With the commercial sensitivities involved, it is highly likely that there is some skew in who did not report. The banks all compete against each other and given my comment above about each specialising, some of the banks who are net buyers may not have trusted the LBMA process so declined to report, particularly if they are relatively smaller in size. Keep in mind all of the market makers were included and they are likely net SELLERs, (that's where the COMEX short position comes from and would show up on this survey as “client” sales).

I think burningfiat's explanation (July 2, 2012 3:27 AM) that "which 20 LBMA members choose not to participate in the survey? Speculation: Mostly the one's with secretive giant dip buying clients?" should also be considered as a valid point.

FOFOA: "we have three possibilities, one of which is true"

This is too dogmatic, I think it is more likely that we have three possibilities, ALL of which are true. Why can only one be a factor?

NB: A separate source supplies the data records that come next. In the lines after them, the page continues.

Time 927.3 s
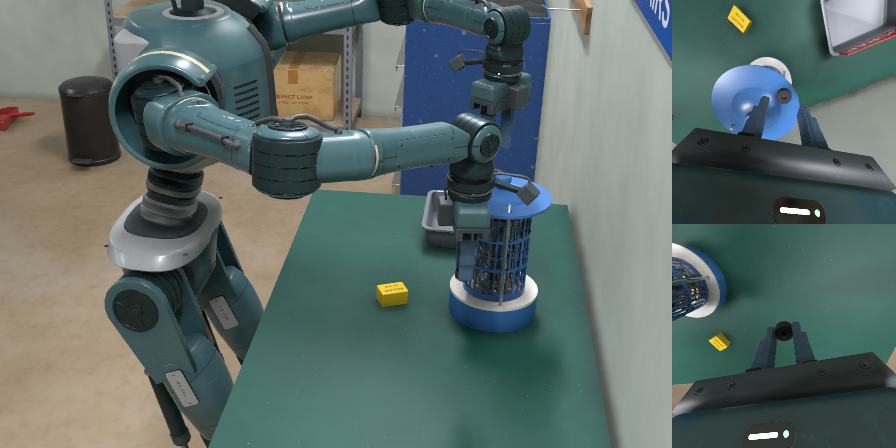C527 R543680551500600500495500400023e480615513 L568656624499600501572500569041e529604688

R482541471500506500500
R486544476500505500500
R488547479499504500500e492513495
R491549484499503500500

There is also a fourth factor. While I agree that the banks don't have a huge naked short position, they would have some long or short position at the end of Q1 2011. We need a guesstimate as to what sort of internal risk limit would be applied - that is how many ounces are they allowed to go short or long.

I think to get to the real net paper creation you have to take the 7,576 tonne difference and first remove for the effect of any skew in who did/didn’t report and factor in the “divide by 2” effect on that skew. You then need to take off any likely net long/short position. What is left needs to be explained. I am going to refine my model over the weekend with the objective of trying to remove these other factors.

I think the LBMA survey has given us an insight into the usually opaque gold market. Understanding what this survey is really saying is a work in progress. Any ideas/comments welcome.